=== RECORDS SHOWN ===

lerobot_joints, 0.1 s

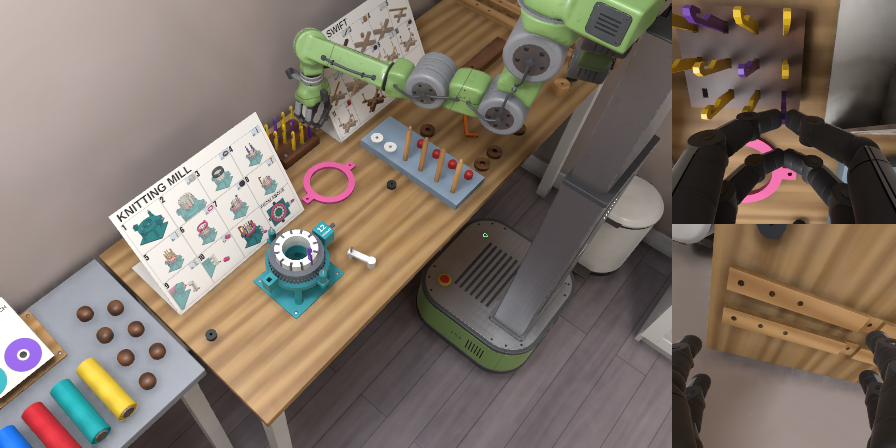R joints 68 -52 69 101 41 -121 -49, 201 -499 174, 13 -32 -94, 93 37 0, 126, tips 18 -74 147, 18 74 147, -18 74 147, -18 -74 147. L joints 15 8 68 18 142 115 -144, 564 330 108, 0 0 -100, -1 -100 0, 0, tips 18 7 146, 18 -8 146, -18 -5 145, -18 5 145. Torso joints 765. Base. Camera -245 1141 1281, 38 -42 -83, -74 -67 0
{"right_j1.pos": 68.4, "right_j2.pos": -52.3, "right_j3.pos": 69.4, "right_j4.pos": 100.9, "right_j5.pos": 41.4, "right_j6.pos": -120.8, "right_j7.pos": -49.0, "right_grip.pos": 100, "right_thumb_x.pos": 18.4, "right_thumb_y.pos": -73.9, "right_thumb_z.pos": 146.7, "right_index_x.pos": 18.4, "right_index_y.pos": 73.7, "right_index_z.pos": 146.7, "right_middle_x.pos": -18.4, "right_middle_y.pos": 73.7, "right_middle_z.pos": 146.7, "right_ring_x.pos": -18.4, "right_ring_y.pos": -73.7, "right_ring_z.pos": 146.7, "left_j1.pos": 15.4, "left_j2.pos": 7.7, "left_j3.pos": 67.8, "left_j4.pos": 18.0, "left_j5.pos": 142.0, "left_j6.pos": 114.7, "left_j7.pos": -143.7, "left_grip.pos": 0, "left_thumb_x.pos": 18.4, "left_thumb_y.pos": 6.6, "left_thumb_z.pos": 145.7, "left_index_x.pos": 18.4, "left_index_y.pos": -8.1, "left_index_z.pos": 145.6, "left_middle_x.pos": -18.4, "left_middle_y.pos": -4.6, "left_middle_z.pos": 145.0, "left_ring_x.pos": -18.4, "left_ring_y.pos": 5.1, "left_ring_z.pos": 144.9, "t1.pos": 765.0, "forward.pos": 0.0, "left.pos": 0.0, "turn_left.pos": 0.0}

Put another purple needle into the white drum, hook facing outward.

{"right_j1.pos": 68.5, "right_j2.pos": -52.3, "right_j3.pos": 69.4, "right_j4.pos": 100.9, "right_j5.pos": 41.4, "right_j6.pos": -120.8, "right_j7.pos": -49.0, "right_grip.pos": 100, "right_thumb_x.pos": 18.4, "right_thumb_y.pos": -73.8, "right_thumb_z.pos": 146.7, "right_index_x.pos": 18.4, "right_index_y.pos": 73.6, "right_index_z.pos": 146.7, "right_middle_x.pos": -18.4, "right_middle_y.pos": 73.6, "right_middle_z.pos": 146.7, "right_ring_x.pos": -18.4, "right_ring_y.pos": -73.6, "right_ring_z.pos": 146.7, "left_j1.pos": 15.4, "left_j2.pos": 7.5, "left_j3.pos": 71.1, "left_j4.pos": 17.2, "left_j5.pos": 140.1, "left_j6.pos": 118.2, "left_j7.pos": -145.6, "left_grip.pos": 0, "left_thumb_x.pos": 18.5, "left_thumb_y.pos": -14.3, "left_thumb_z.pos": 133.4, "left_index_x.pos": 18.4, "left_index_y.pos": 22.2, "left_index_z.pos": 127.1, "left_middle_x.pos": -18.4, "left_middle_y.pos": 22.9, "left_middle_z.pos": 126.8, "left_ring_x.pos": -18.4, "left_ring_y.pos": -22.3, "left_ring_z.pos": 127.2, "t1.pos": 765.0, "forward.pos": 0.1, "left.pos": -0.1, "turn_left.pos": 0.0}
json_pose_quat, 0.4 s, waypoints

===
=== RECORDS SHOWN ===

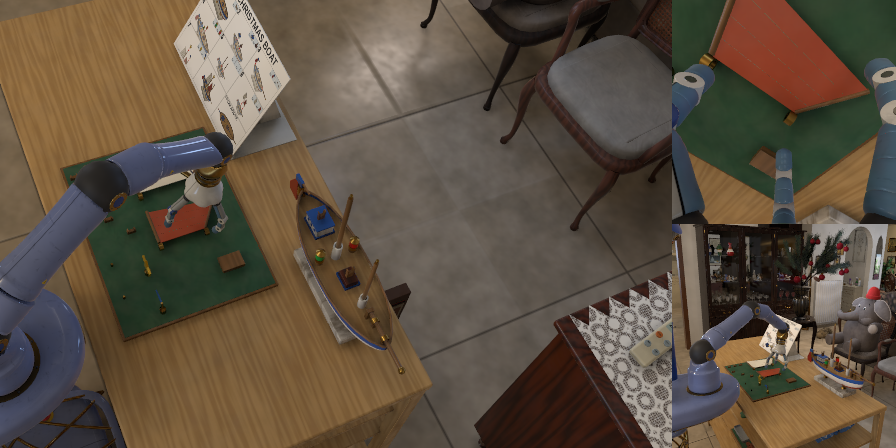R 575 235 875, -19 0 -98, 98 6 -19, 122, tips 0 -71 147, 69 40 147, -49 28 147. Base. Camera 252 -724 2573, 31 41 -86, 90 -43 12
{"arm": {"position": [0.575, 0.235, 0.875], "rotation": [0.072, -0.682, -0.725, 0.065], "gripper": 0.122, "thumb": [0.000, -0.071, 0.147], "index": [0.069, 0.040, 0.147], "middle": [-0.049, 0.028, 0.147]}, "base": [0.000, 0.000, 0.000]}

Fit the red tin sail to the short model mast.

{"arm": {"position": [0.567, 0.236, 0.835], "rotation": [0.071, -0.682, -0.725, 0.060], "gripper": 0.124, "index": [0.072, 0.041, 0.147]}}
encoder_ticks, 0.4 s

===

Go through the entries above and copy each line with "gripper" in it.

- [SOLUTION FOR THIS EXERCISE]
{"arm": {"position": [0.575, 0.235, 0.875], "rotation": [0.072, -0.682, -0.725, 0.065], "gripper": 0.122, "thumb": [0.000, -0.071, 0.147], "index": [0.069, 0.040, 0.147], "middle": [-0.049, 0.028, 0.147]}, "base": [0.000, 0.000, 0.000]}
{"arm": {"position": [0.567, 0.236, 0.835], "rotation": [0.071, -0.682, -0.725, 0.060], "gripper": 0.124, "index": [0.072, 0.041, 0.147]}}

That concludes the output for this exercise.